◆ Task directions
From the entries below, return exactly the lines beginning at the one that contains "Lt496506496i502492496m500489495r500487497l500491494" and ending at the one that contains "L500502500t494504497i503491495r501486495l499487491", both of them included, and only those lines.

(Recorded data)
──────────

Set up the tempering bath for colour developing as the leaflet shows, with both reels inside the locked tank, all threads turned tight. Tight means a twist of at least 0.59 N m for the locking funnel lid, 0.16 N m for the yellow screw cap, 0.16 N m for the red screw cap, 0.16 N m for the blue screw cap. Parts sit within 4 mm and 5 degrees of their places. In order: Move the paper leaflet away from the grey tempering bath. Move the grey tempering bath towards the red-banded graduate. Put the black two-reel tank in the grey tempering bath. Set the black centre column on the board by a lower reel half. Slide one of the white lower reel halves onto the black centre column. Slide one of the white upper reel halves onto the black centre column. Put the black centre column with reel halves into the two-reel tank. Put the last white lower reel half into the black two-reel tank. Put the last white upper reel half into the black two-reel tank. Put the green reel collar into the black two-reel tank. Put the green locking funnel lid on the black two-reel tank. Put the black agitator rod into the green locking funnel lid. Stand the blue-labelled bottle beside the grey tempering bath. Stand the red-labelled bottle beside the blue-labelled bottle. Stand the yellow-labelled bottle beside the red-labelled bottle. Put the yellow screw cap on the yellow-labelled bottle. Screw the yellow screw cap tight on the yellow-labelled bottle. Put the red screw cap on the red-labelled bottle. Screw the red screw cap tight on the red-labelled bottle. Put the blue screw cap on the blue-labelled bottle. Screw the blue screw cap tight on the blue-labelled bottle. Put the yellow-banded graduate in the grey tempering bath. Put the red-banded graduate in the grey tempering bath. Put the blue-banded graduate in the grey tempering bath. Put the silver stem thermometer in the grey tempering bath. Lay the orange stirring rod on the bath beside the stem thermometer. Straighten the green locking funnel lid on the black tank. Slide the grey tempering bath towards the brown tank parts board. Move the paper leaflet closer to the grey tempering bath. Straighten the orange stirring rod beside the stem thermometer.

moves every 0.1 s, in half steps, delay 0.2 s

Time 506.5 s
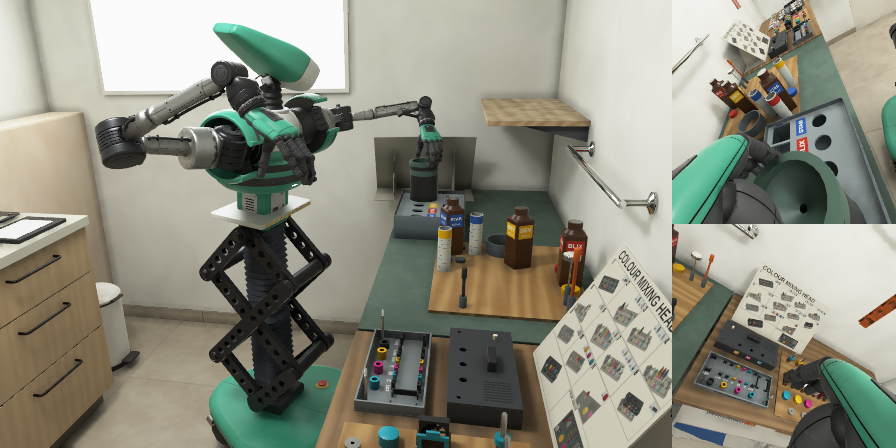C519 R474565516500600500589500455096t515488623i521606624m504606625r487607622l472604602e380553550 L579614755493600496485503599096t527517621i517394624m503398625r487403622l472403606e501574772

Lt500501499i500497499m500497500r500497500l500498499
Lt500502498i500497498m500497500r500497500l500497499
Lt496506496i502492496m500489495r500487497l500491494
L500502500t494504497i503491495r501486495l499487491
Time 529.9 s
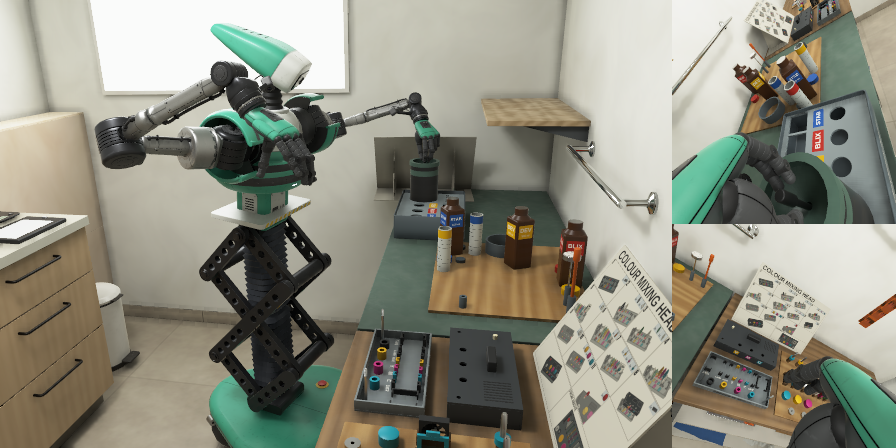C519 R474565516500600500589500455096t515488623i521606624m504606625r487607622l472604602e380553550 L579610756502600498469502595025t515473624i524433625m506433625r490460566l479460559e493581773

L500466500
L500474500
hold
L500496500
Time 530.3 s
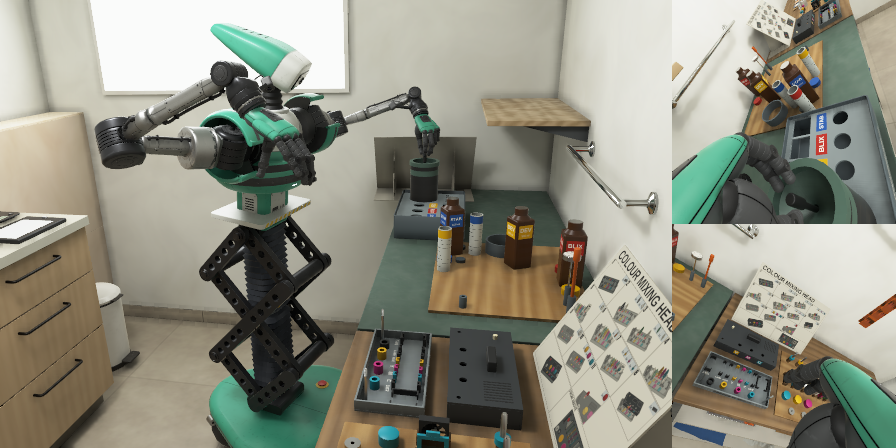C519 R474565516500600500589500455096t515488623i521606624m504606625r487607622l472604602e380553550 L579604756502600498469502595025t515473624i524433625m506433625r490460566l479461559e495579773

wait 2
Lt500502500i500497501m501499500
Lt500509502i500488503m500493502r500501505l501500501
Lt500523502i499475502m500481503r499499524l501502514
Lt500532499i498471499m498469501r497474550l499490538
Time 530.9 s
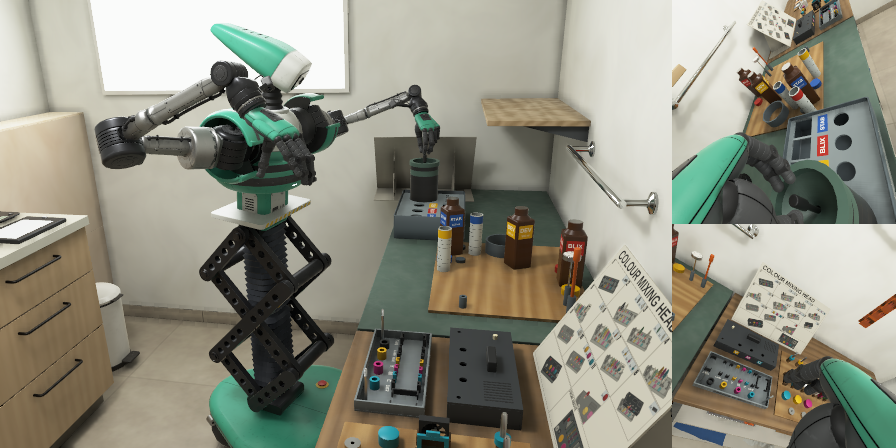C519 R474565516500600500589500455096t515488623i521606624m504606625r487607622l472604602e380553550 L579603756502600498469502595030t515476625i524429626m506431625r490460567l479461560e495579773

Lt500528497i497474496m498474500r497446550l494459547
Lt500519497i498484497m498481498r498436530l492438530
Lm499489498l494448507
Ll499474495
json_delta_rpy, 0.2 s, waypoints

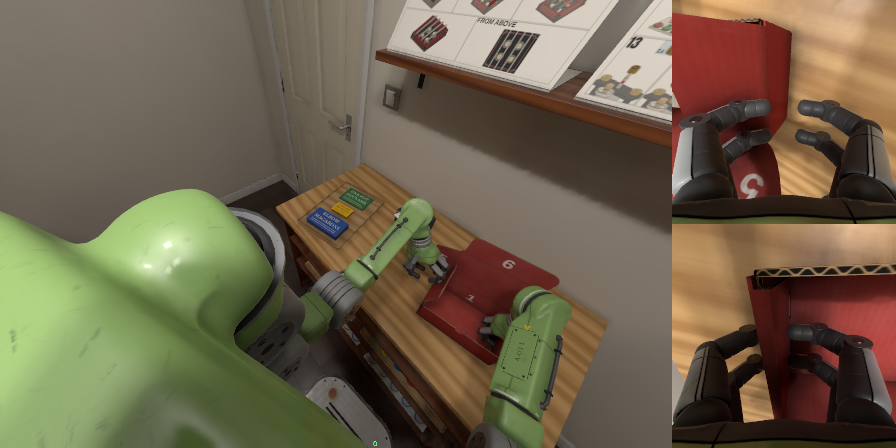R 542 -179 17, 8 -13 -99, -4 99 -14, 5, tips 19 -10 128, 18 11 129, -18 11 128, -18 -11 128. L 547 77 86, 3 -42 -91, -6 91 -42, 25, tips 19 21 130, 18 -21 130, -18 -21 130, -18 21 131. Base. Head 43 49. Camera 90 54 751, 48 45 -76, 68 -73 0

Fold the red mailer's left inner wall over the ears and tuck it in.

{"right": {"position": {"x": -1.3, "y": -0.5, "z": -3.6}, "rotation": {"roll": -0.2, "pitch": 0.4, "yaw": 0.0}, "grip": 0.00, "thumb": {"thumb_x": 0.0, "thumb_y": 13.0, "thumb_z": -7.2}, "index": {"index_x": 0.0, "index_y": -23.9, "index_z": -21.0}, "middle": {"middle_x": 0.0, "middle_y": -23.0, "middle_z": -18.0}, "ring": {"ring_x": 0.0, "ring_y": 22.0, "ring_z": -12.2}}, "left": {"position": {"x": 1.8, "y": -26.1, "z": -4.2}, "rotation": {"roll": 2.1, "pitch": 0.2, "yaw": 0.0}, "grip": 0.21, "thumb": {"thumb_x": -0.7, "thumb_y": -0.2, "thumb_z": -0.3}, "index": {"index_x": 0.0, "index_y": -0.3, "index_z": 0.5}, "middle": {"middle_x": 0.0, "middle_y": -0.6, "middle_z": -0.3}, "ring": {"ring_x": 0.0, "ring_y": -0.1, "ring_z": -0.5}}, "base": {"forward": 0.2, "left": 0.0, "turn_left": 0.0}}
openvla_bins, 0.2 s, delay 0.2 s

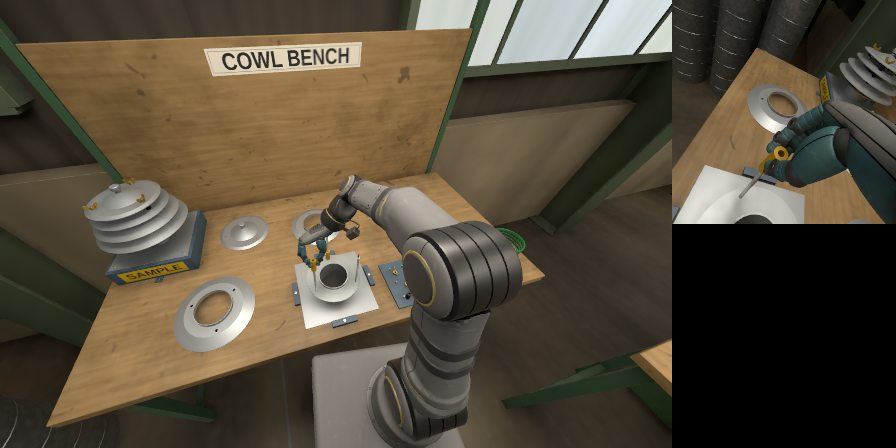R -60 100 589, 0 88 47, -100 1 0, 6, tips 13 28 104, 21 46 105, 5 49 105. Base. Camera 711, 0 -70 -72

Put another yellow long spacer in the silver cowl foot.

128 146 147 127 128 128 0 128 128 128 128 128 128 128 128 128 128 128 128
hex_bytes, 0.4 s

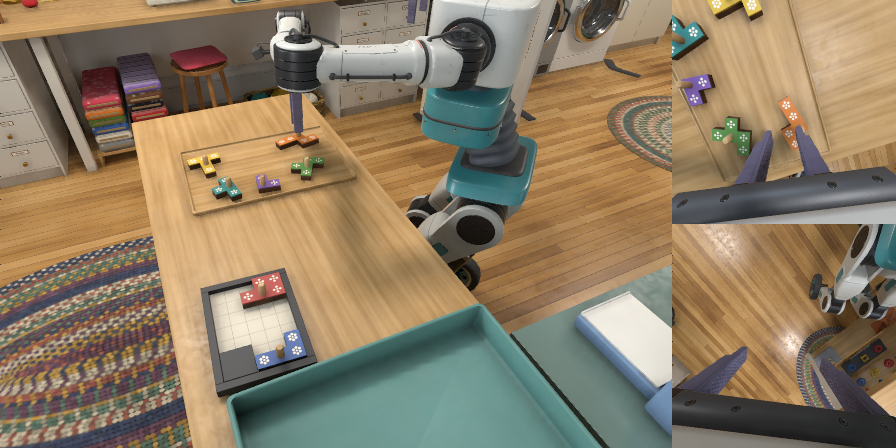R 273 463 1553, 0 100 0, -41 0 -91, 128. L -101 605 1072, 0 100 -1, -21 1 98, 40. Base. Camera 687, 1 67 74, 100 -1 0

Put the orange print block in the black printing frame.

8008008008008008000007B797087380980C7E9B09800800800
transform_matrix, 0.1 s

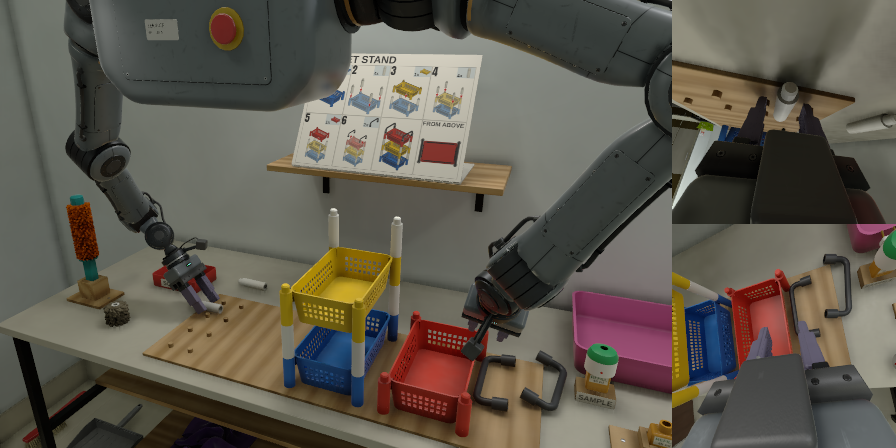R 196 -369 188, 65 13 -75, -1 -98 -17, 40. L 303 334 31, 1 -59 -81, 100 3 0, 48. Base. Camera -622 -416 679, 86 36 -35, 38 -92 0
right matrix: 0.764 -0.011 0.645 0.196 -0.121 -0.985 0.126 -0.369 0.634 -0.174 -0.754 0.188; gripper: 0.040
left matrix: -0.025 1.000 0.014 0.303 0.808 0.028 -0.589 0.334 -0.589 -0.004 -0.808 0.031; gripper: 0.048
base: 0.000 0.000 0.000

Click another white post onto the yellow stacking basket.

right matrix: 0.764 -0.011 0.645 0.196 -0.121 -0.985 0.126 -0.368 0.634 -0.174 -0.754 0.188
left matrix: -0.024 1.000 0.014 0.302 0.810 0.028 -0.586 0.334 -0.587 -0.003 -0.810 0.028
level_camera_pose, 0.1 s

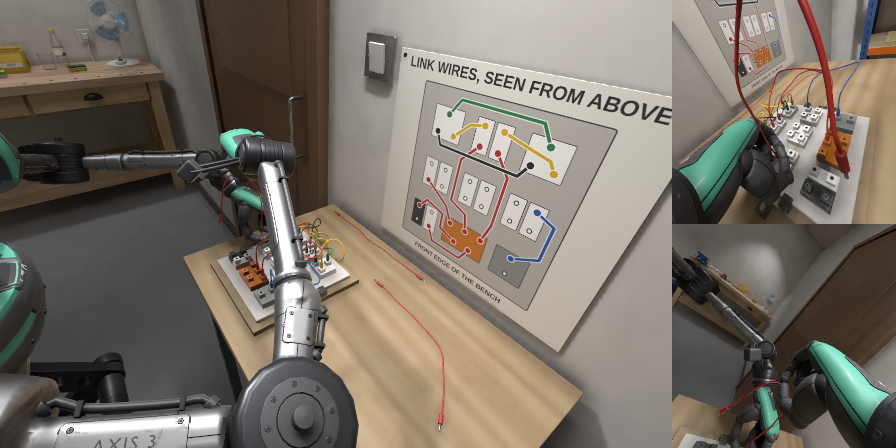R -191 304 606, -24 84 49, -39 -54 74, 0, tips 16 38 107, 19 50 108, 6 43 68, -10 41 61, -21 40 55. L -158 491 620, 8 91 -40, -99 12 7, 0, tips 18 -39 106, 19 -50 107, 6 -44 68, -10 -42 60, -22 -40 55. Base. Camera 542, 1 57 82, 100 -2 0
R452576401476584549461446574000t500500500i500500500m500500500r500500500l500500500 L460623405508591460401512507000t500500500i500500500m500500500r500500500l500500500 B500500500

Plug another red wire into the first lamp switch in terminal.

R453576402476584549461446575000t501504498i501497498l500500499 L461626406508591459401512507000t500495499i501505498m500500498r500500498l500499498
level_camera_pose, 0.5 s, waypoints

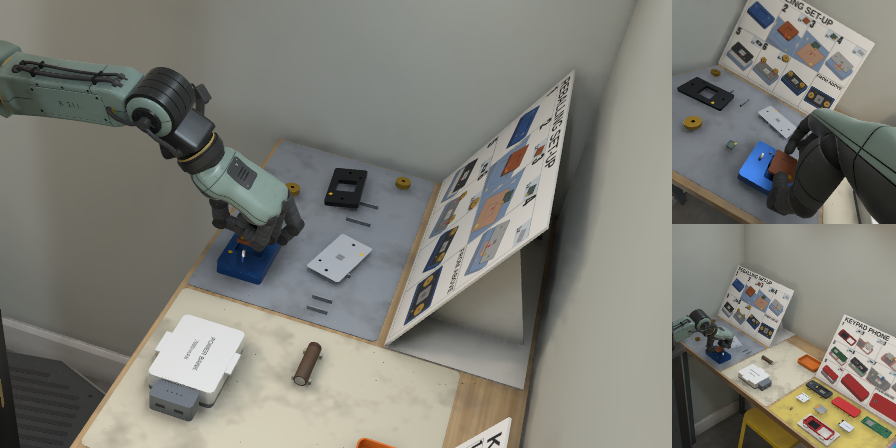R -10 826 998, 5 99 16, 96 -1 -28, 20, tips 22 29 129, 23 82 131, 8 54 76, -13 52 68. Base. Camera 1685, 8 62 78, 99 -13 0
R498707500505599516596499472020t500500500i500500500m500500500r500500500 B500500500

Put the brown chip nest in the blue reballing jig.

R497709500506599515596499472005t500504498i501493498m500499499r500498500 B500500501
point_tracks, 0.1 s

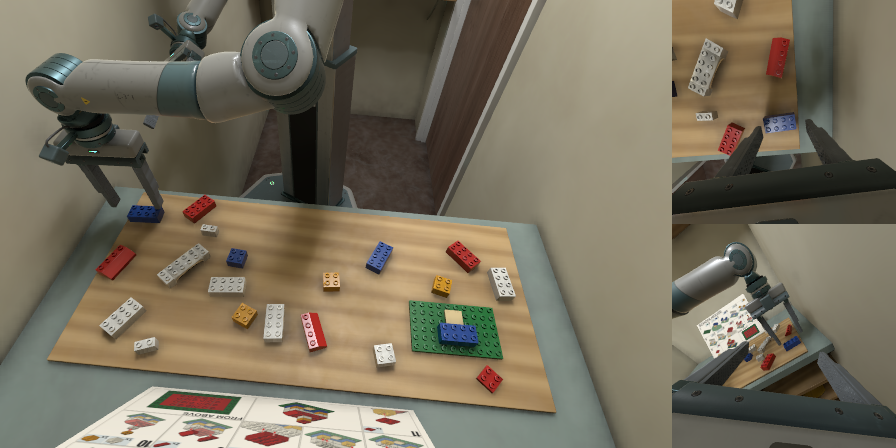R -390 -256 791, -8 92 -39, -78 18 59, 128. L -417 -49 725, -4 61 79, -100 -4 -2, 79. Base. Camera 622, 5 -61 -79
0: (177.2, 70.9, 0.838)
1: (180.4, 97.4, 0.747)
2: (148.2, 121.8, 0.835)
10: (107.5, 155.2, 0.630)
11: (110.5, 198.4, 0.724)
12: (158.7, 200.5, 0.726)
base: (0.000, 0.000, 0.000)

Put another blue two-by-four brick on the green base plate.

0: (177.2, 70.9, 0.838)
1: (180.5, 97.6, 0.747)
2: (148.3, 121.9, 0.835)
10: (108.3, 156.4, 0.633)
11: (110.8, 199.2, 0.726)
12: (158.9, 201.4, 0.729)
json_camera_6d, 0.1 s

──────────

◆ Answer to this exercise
Lt496506496i502492496m500489495r500487497l500491494
L500502500t494504497i503491495r501486495l499487491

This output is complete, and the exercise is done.